In conclusion, we found that an acute, single administration of α-CD to mice evokes a potent anti-hyperglycemic effect after glucose loading by inducing inclusion of the substance (including the lecithin) in the gut lumen and possibly by activating SREBP2 signaling in the duodenum and jejunum. Considering that SREBP2 activation has been reported to induce CCK secretion from enteroendocrine I-cells and that CCK inhibits hepatic glucose production via a gut/brain/liver axis, the anti-hyperglycemic effect of α-CD is likely to be mediated by a mechanism involving CCK signaling in the gut. The involvement of SREBP2 signaling in anti-hyperglycemia effect of α-CD needs to be clarified in the future.
4. Materials and Methods
4.1. Animals
Male wild-type (WT) mice and Kir6.2−/− mice [31] with a genetic background of C57BL/6J were used for the study. WT mice were purchased from Japan SLC, Inc. (Shizuoka, Japan). The mice were maintained on normal standard chow diet (CE-2) (12.1% kcal from fat) (CLEA Japan Inc., Tokyo, Japan). All animal studies were approved by the Animal Care and Use Committee of Chiba University (A30-223, A2-095, and A3-052; approved on 20 March 2019, 19 March 2020, and 24 March 2021, respectively).

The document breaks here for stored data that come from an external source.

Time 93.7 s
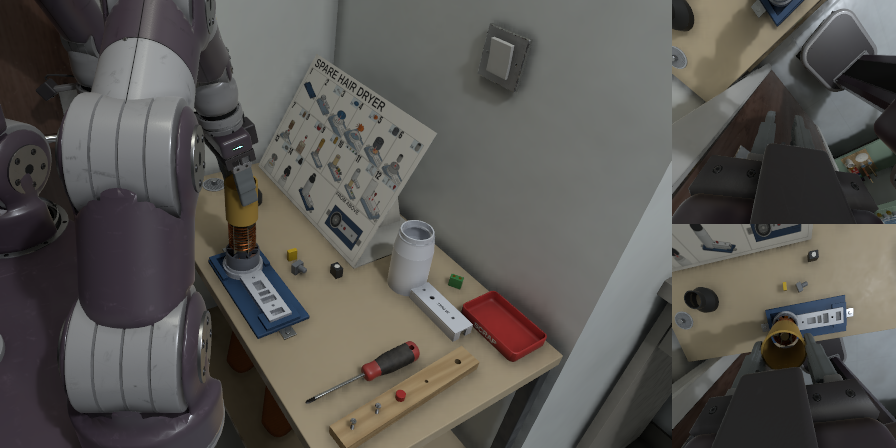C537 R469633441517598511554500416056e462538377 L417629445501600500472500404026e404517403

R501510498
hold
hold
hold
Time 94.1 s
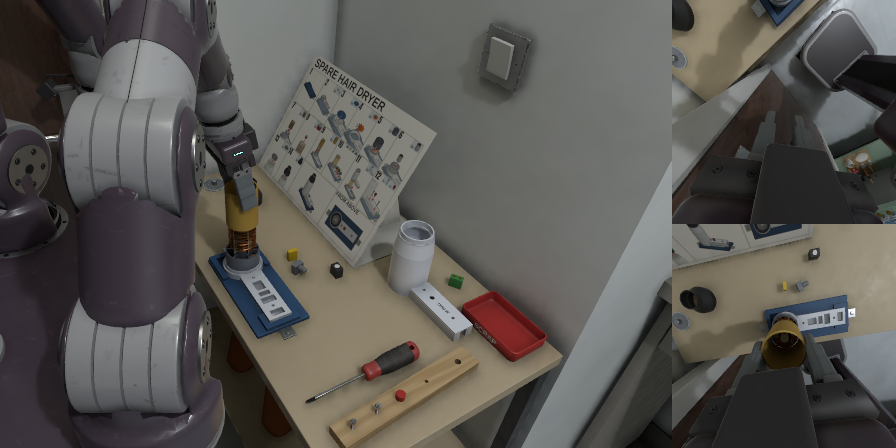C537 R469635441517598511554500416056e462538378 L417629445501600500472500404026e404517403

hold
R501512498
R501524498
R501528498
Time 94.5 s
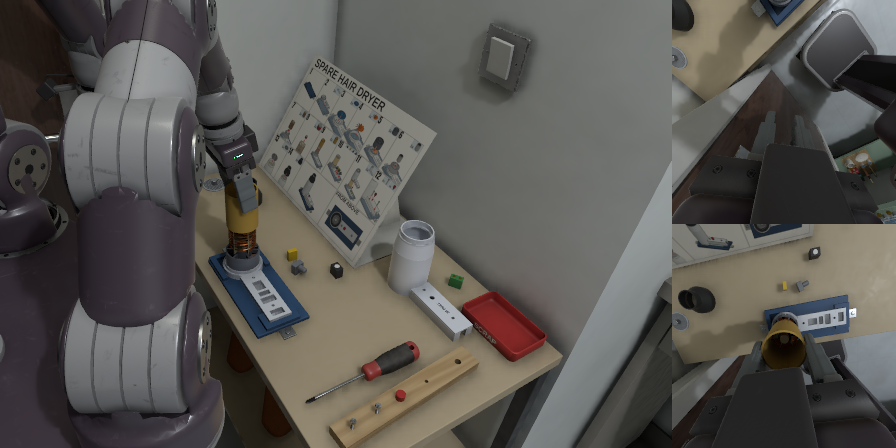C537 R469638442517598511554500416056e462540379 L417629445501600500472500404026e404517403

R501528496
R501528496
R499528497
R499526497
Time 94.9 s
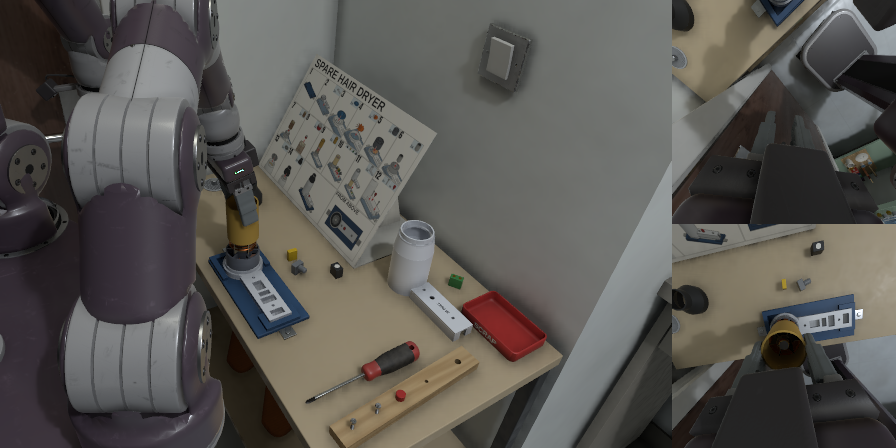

4.2. Oral Glucose Tolerance Test and Meal Tolerance Test
4.2.1. Procedures for Oral Glucose or Meal Tolerance Test
OGTT and MTT were performed by oral gavage of 20% (w/v) glucose solution or liquid meal (10 μL/g BW) (Ensure Liquid, Abbot Japan Co., Ltd., Tokyo, Japan) with or without dietary fiber (resistant dextrin, α-CD, or lecithin-premixed α-CD, see below) to mice fasted for 16 h. Blood glucose levels were measured as previously reported [32] at the time points indicated in the figures (Figure 1A,B, Figure 2A, Figure 3A,C, and Figure 4C,D).

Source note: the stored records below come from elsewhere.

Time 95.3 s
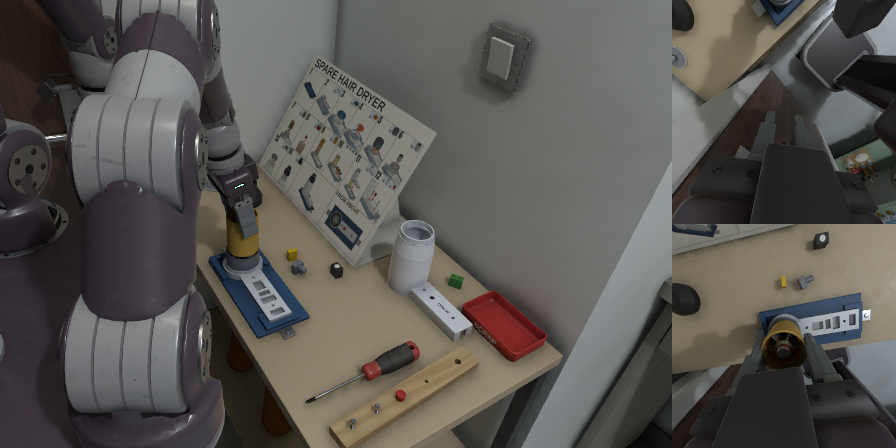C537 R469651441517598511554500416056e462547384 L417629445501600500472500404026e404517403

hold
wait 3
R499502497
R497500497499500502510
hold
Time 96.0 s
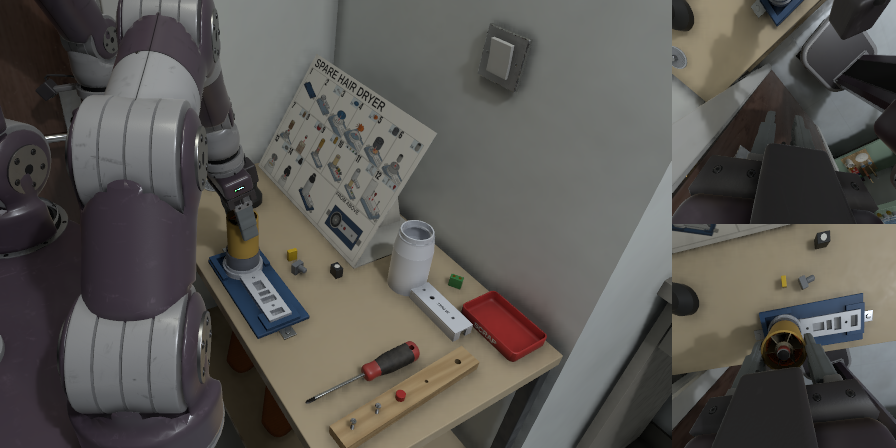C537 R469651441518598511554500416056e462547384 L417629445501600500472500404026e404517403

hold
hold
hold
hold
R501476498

4.2.2. Preparation of Resistant Dextrin, α-CD, and Lecithin and Their Use for In Vivo Experiments
D-glucose, resistant dextrin, α-CD, and lecithin from egg were purchased from Nacalai Tesque (Code No. 16805-35) (Kyoto, Japan), Daitobussan Co. (Code No. p000014) (Hiroshima, Japan), Tokyo Chemical Industry Co., Ltd. (Code No. C0776) (Tokyo, Japan), and Fuji Film (Code No. 124-05031) (Osaka, Japan), respectively. For 2 g/kg OGTT, 20% (w/v) glucose solution was given via gavage. For OGTT with 2 g/kg glucose plus α-CD (either 0.5, 1, or 2 g/kg), 20% (w/v) glucose solution containing each dose of α-CD [5, 10, and 20% (w/v), respectively] was prepared and given via gavage. For MTT with premixed α-CD and lecithin, liquid meal containing 10% (w/v) α-CD and 26 mg/mL lecithin was prepared and given via gavage.

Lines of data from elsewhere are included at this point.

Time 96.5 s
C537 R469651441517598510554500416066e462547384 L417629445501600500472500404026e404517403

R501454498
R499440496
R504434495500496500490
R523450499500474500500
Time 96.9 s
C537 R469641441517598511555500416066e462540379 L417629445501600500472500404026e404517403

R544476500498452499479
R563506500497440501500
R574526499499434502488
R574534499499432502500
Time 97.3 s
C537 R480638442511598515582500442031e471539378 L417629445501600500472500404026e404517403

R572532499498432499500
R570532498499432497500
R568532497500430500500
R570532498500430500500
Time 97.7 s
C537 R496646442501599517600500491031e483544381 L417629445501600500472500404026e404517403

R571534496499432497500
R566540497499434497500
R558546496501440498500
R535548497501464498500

4.3. Preparation of α-CD and Lecithin and Their Use for In Vitro Experiments
For in vitro experiment mixing α-CD and lecithin in test tubes, three types of solution in water (vehicle (water), 10% (w/v) α-CD solution, and 26 mg/mL lecithin suspension) were prepared. Two of these (as depicted in Figure 4B) were mixed together at 1:1 volume ratio and their liquid properties were examined macroscopically.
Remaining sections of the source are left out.